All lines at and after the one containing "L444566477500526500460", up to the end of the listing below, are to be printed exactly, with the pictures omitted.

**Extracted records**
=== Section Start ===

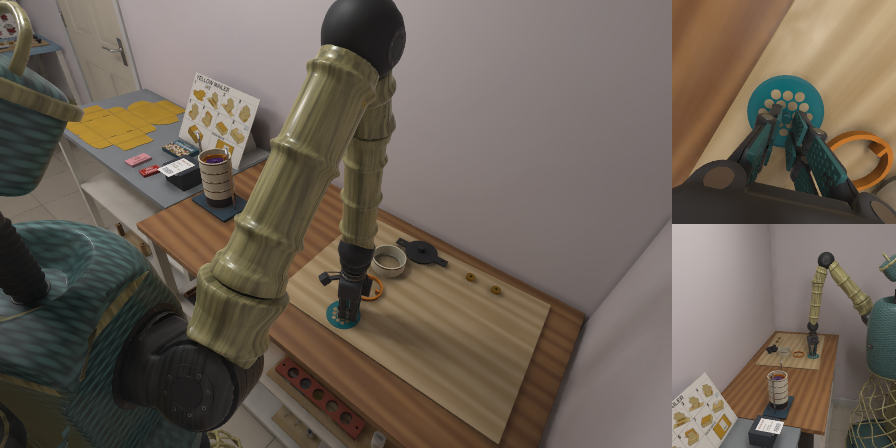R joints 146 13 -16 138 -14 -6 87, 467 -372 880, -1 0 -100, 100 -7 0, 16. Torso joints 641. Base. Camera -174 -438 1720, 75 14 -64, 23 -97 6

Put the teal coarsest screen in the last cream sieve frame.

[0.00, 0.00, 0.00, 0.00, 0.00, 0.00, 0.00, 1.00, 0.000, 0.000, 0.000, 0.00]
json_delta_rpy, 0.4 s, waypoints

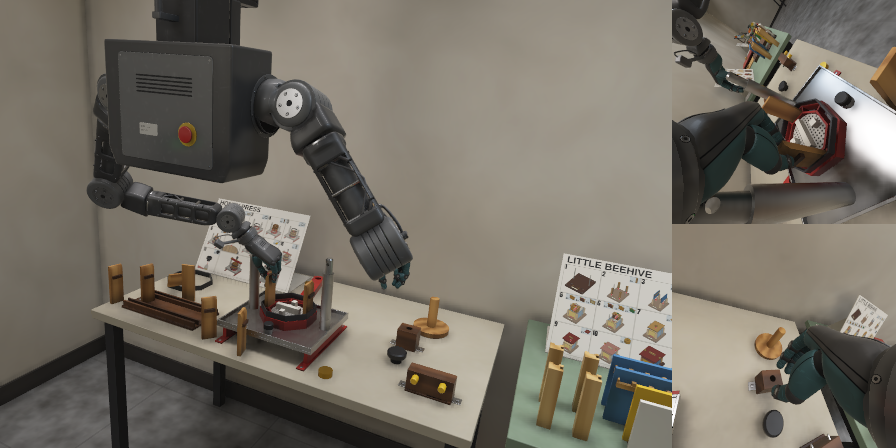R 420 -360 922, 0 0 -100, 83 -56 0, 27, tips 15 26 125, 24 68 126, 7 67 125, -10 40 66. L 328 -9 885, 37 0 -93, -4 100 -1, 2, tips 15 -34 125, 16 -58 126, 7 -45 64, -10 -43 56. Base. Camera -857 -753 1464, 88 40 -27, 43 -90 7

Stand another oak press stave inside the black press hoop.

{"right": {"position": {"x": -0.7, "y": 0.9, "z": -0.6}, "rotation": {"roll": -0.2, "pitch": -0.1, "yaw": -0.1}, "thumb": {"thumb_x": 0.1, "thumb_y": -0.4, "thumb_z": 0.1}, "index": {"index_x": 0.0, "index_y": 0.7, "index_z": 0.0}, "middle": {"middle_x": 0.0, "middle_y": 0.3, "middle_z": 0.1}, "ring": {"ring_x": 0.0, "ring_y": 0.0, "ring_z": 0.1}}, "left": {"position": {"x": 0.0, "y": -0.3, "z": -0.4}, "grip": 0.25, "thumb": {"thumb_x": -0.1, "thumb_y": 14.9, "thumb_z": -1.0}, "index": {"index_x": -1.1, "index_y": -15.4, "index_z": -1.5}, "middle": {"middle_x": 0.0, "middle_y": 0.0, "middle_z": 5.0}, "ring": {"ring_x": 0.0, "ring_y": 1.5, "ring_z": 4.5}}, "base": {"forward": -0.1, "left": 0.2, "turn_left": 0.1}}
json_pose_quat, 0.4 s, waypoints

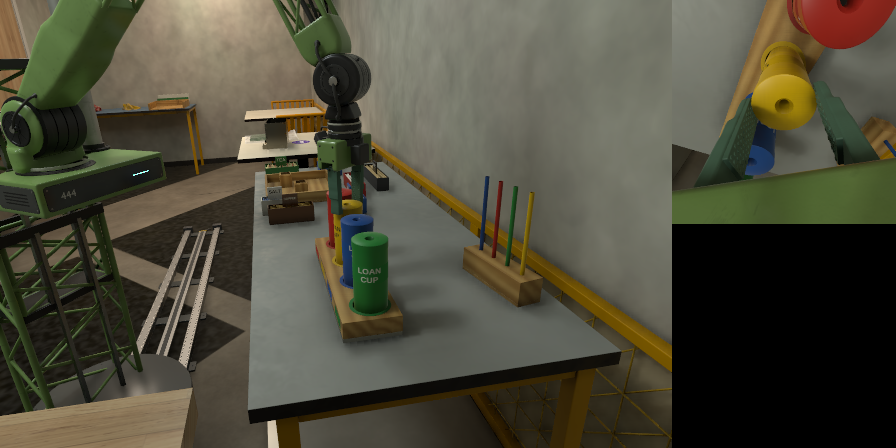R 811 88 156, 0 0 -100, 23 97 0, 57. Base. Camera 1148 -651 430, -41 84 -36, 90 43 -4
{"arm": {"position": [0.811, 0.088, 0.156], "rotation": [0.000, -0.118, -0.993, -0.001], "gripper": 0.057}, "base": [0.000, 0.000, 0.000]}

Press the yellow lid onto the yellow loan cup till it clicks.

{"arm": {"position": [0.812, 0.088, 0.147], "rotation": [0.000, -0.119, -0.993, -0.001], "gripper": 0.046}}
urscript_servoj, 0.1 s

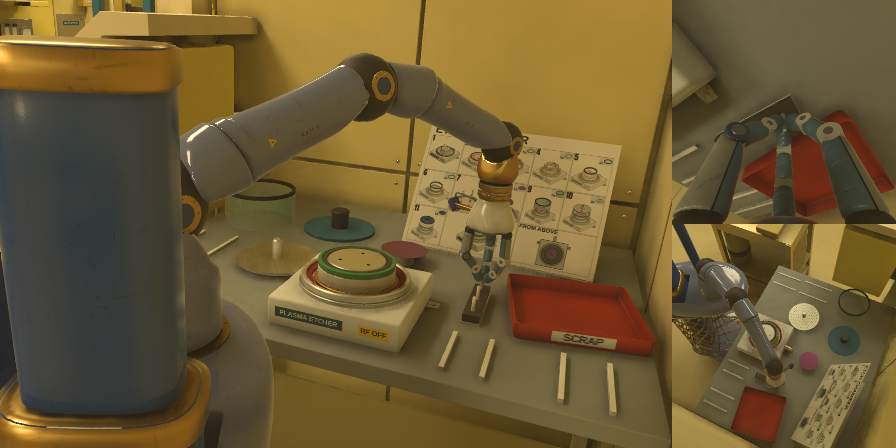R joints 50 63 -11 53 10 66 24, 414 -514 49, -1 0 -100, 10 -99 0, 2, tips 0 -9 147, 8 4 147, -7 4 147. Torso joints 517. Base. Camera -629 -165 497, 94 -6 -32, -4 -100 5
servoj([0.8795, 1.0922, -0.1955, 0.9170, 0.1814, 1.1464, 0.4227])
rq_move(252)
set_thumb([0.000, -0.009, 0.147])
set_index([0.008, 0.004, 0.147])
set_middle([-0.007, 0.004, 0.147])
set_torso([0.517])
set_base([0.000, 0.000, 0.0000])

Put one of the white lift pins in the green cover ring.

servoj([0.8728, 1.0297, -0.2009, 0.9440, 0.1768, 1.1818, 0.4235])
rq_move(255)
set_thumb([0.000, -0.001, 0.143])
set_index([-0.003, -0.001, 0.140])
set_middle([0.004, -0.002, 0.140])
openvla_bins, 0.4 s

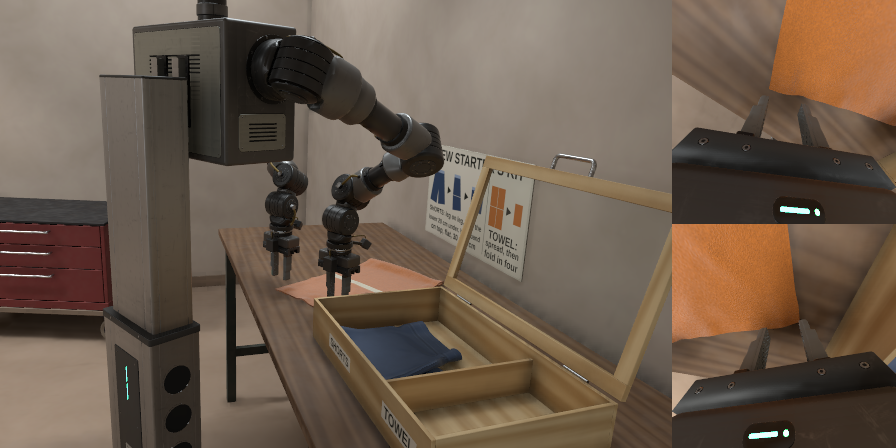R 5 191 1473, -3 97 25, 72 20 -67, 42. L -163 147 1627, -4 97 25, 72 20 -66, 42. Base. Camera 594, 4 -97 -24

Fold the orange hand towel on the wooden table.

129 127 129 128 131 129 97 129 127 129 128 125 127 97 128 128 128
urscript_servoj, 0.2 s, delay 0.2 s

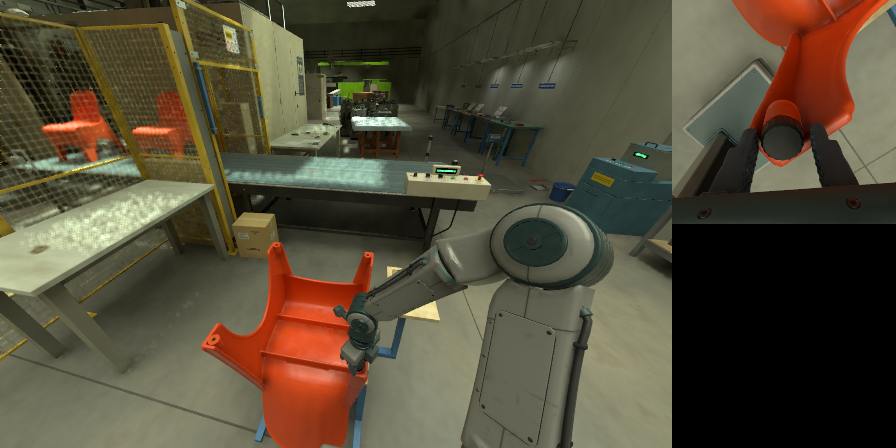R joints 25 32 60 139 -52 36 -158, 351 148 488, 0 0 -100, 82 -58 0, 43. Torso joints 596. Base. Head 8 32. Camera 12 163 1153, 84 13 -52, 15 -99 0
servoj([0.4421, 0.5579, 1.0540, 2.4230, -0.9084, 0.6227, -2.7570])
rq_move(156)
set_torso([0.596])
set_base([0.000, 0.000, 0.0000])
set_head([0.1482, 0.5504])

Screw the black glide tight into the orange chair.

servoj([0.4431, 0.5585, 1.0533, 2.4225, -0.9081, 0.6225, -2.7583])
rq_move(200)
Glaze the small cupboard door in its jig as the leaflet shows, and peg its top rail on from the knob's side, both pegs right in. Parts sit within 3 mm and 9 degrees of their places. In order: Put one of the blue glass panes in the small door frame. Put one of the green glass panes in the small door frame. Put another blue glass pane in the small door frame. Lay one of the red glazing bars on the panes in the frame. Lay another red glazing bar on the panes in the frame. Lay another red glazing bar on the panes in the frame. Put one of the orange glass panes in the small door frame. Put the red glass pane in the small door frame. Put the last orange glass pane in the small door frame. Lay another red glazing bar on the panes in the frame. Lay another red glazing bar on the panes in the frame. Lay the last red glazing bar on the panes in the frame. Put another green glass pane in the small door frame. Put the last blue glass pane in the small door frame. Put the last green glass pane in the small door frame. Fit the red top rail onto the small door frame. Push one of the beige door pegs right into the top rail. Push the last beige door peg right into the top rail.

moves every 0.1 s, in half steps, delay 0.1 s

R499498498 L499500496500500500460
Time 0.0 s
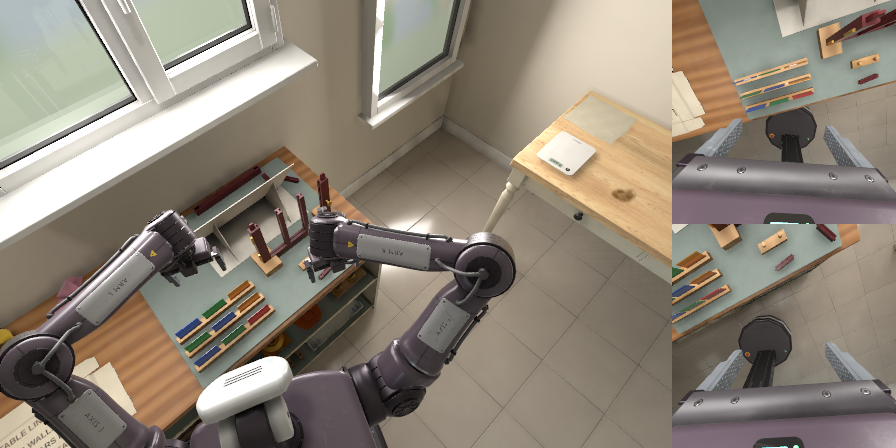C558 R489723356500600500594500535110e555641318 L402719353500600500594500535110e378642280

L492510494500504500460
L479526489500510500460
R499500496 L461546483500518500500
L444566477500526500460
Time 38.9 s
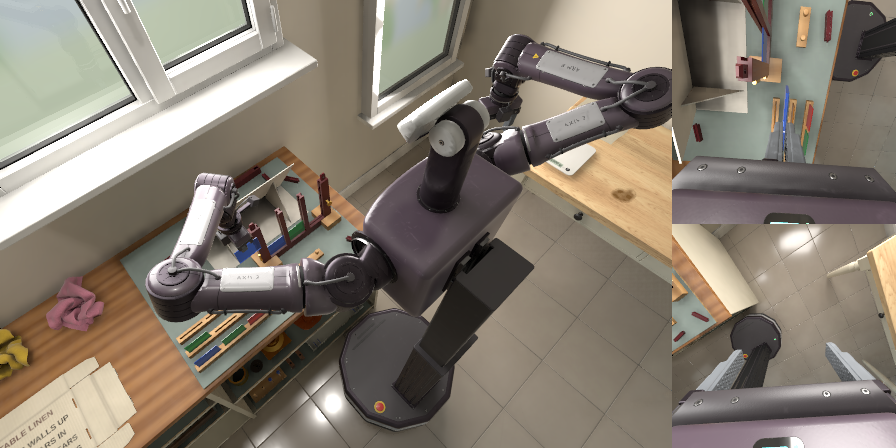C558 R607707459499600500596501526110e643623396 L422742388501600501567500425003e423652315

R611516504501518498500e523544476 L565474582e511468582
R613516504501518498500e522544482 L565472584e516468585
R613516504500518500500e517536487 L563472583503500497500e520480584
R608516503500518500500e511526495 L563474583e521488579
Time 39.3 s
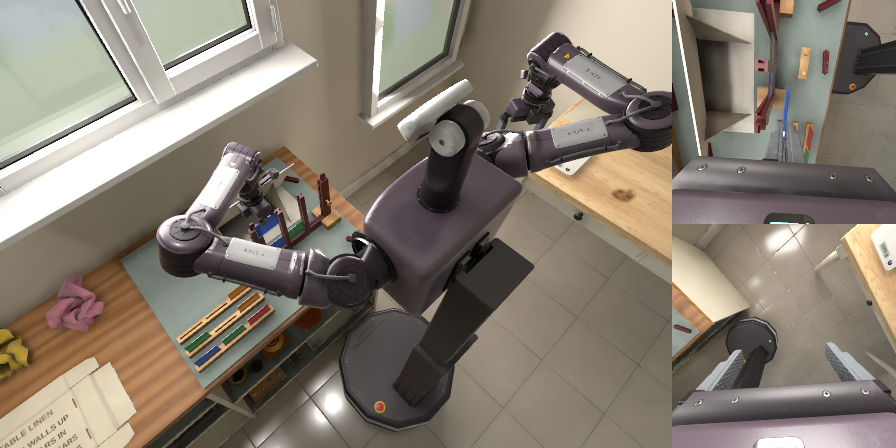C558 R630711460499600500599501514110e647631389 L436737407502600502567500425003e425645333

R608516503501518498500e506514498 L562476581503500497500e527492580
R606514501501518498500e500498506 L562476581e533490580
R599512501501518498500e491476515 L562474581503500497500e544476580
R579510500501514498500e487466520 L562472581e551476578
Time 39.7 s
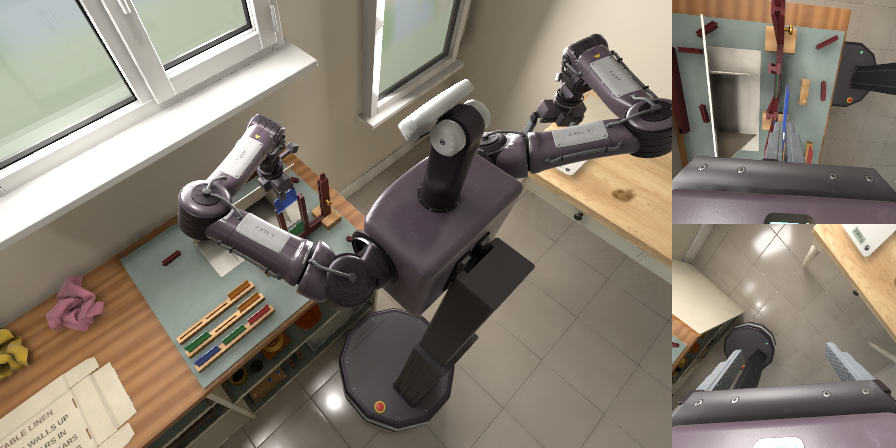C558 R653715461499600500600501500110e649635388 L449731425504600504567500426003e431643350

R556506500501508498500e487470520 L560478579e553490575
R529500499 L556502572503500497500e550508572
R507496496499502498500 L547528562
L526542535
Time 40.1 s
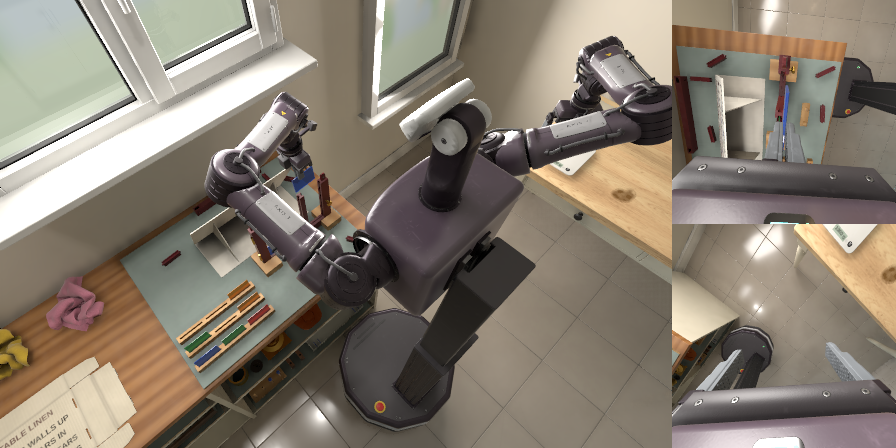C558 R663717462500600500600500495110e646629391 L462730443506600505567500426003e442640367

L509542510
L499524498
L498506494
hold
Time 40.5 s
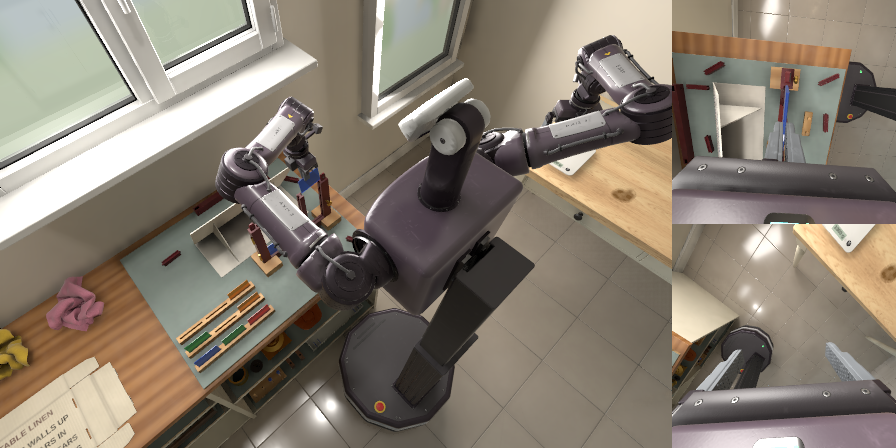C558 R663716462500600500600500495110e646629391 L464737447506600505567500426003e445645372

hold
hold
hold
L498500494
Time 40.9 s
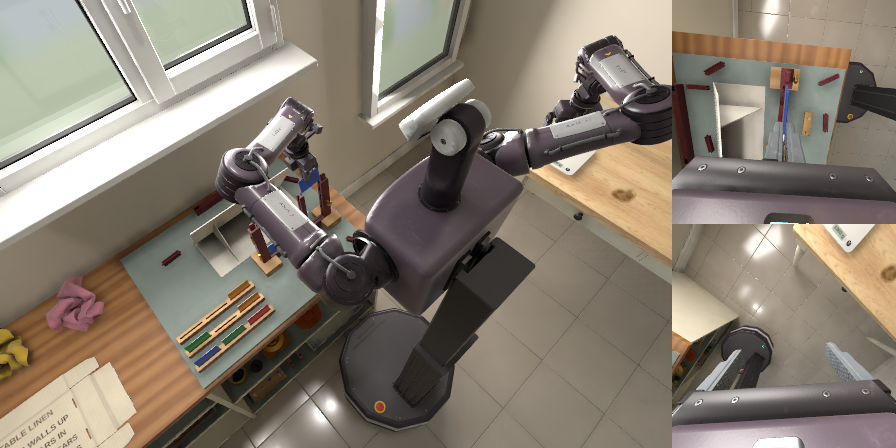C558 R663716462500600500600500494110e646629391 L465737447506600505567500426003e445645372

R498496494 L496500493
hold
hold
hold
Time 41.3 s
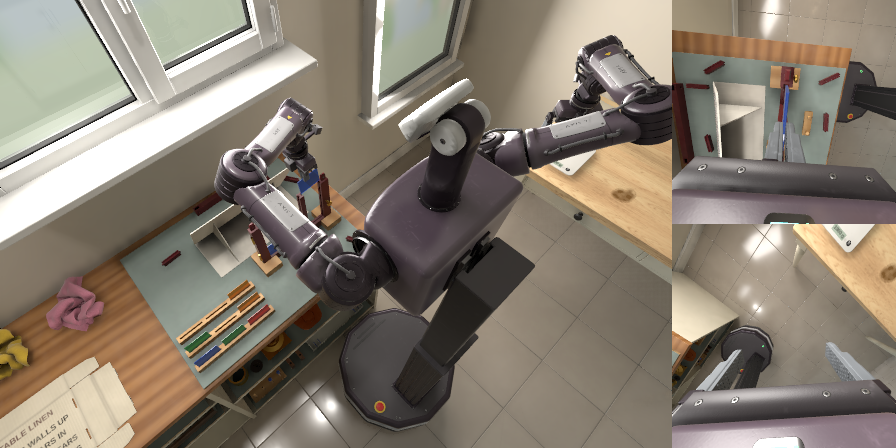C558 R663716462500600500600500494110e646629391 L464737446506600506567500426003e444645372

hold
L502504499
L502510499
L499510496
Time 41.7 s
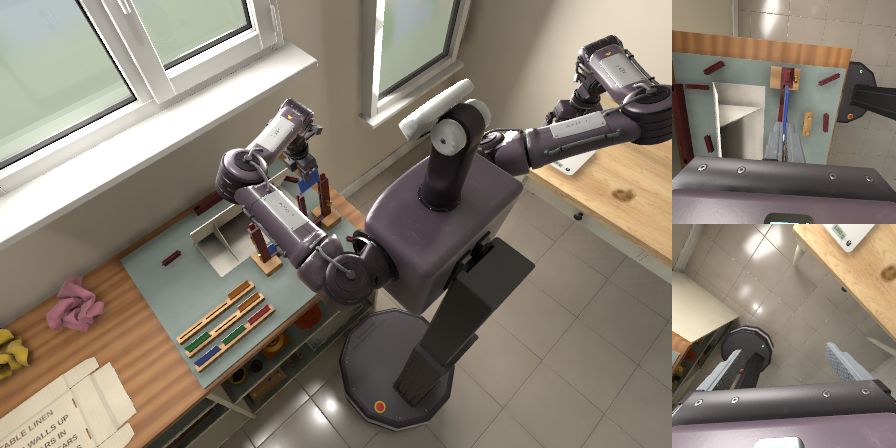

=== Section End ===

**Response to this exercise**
L444566477500526500460
Time 38.9 s
C558 R607707459499600500596501526110e643623396 L422742388501600501567500425003e423652315

R611516504501518498500e523544476 L565474582e511468582
R613516504501518498500e522544482 L565472584e516468585
R613516504500518500500e517536487 L563472583503500497500e520480584
R608516503500518500500e511526495 L563474583e521488579
Time 39.3 s
C558 R630711460499600500599501514110e647631389 L436737407502600502567500425003e425645333

R608516503501518498500e506514498 L562476581503500497500e527492580
R606514501501518498500e500498506 L562476581e533490580
R599512501501518498500e491476515 L562474581503500497500e544476580
R579510500501514498500e487466520 L562472581e551476578
Time 39.7 s
C558 R653715461499600500600501500110e649635388 L449731425504600504567500426003e431643350

R556506500501508498500e487470520 L560478579e553490575
R529500499 L556502572503500497500e550508572
R507496496499502498500 L547528562
L526542535
Time 40.1 s
C558 R663717462500600500600500495110e646629391 L462730443506600505567500426003e442640367

L509542510
L499524498
L498506494
hold
Time 40.5 s
C558 R663716462500600500600500495110e646629391 L464737447506600505567500426003e445645372

hold
hold
hold
L498500494
Time 40.9 s
C558 R663716462500600500600500494110e646629391 L465737447506600505567500426003e445645372

R498496494 L496500493
hold
hold
hold
Time 41.3 s
C558 R663716462500600500600500494110e646629391 L464737446506600506567500426003e444645372

hold
L502504499
L502510499
L499510496
Time 41.7 s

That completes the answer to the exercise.